Hairul Anam mengapresiasi langkah polisi meringkus oknum wartawan yang diduga memeras seorang kepala desa (kades), Rabu (31/01/2024).
“Kami pastikan itu bukan wartawan profesional. Bukan anggota PWI. Semua pengurus atau anggota PWI Pamekasan telah lulus Uji Kompetensi Wartawan (UKW) Dewan Pers. Tindakan memeras itu jelas melabrak kode etik jurnalistik,” kata Ketua PWI Pamekasan Hairul Anam, menegaskan.
Anam mengecam keras aksi pemerasan yang dilakukan oknum wartawan gadungan tersebut. Menurut dia, tindakannya, jelas mencoreng citra jurnalis dan juga meresahkan bagi wartawan profesional.
“Kami juga resah dengan aksi oknum yang mengaku wartawan, tapi perilakunya tidak mencerminkan wartawan profesional,” ujarnya.
Dia menuturkan, publik harus tahu bahwa jurnalis itu bekerja dengan berpegang teguh terhadap kode etik jurnalistik.
“Sangat aneh bila ada yang mengaku jurnalis tapi tidak berpedoman pada kode etik jurnalistik,” imbuhnya.
Pria murah senyum ini menjelaskan, dalam Pasal 6 Kode Etik Jurnalistik disebutkan, jurnalis atau wartawan tidak menyalahgunakan profesi dan menerima suap.

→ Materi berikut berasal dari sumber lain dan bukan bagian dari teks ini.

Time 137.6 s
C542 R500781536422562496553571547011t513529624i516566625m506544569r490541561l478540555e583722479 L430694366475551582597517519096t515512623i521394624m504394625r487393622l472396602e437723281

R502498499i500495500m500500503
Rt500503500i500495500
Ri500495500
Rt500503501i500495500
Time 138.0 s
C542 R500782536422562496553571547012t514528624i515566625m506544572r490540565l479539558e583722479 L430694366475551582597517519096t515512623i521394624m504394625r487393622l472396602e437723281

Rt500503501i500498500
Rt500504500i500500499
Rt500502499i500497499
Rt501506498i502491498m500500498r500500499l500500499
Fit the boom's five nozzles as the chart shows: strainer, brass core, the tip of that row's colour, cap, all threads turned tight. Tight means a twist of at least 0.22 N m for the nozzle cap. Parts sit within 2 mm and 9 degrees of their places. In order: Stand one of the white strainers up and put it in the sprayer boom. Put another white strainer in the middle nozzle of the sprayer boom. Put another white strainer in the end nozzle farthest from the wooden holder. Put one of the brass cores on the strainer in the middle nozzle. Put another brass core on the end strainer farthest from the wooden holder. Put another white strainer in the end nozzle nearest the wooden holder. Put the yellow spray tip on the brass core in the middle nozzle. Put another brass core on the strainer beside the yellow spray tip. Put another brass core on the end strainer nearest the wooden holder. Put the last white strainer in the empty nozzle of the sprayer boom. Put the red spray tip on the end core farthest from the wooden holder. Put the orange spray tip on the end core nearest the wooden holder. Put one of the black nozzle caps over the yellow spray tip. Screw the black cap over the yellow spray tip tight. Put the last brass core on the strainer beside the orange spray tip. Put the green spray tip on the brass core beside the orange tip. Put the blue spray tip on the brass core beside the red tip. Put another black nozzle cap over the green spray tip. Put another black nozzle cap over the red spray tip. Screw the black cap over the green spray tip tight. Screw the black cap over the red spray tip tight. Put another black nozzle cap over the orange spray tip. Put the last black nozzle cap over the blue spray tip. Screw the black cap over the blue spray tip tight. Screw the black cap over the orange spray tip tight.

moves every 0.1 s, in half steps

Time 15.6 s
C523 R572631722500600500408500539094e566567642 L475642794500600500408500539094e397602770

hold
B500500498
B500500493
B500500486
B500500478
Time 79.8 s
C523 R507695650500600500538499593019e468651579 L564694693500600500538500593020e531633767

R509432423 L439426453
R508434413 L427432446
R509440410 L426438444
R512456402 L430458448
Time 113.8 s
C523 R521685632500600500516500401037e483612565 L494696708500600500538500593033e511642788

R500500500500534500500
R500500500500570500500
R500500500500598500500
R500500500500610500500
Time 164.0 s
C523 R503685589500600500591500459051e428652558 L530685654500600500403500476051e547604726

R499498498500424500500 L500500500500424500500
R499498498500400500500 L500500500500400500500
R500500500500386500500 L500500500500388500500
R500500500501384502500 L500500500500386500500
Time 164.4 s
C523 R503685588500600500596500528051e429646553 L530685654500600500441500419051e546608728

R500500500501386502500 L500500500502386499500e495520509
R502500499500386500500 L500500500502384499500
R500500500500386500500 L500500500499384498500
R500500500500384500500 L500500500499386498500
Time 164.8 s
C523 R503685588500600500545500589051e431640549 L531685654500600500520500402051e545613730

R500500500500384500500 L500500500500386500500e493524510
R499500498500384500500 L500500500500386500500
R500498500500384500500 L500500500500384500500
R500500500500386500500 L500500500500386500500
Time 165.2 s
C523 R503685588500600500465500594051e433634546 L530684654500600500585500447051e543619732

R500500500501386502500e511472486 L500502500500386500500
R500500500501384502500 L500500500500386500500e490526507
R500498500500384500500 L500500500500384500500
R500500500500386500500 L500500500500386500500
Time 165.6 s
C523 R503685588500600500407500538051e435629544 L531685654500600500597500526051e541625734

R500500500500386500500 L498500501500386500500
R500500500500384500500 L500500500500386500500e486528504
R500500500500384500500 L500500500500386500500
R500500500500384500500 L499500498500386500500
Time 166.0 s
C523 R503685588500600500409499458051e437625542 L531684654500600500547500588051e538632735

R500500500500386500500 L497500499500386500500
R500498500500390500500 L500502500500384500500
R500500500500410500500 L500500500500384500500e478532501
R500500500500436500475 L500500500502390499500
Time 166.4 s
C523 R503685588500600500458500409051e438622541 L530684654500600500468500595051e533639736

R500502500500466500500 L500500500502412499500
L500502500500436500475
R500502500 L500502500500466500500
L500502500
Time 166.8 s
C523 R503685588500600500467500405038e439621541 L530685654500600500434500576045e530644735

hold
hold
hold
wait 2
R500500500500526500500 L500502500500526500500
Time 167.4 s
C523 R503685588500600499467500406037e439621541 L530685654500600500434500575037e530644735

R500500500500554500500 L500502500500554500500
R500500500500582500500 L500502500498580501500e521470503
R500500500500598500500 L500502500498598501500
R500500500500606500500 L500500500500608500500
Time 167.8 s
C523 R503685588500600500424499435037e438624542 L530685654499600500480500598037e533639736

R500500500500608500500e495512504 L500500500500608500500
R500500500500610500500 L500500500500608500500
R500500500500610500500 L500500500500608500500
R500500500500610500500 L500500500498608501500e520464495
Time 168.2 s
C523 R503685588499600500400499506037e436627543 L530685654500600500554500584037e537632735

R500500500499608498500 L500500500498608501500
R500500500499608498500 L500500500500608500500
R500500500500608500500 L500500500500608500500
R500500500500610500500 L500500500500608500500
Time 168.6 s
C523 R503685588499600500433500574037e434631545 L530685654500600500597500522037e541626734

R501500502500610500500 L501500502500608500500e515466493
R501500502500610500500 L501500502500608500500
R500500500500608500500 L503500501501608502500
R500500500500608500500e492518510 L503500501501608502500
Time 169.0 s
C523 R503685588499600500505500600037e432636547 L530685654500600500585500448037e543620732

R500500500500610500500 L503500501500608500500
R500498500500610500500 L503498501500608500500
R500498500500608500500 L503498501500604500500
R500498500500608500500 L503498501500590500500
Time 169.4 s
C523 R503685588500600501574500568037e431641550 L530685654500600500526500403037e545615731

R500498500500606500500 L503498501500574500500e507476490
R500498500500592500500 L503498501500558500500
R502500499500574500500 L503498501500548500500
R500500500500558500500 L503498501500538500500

Menyalahgunakan profesi ini bisa diartikan mengambil keuntungan pribadi, misalnya meminta uang atau memeras.
“Kalau sudah demikian sebaiknya ditangkap saja, karena sudah mencemarkan profesi wartawan. Masyarakat pun harus berani melapor jika memang menjadi korban orang yang mengaku jurnalis; menghimpun informasi tapi malah memeras atau meminta uang,” terangnya.
Alumnus Pascasarjana IAIN Madura itu menyatakan, profesi wartawan dilindungi Undang-Undang Pers Nomor 40 Tahun 1999. Di dalam UU tersebut terdapat kode etik jurnalistik.
Anam juga mengingatkan, jika ada anggota PWI Pamekasan yang terlibat dalam pemerasan, pihaknya akan memberikan tindakan tegas, yakni pemecatan keanggotaan. Bahkan, tidak akan mendapatkan perlindungan hukum.
“Tindakan pemerasan itu bukan ranah hukum pers. Tapi ini ranah pidana, silakan polisi melakukan penyidikan sampai tuntas dan menindaknya dengan KUH Pidana, bukan dengan UU Pers,” katanya.
Menurut dia, apa yang telah dilakukan oleh orang yang mengatasnamakan wartawan tersebut telah mencoreng sejumlah nama wartawan di Pamekasan. Untuk itu, dia berharap, kasus yang merupakan delik biasa ini, tetap dilanjutkan dan diproses secara hukum yang berlaku.
“Dia memeras, nama seluruh wartawan tercoreng. Maka itu, kami menyarankan polisi agar mengedepankan supremasi hukum. Tak ada istilah cabut aduan, karena ini bukan delik aduan,” katanya.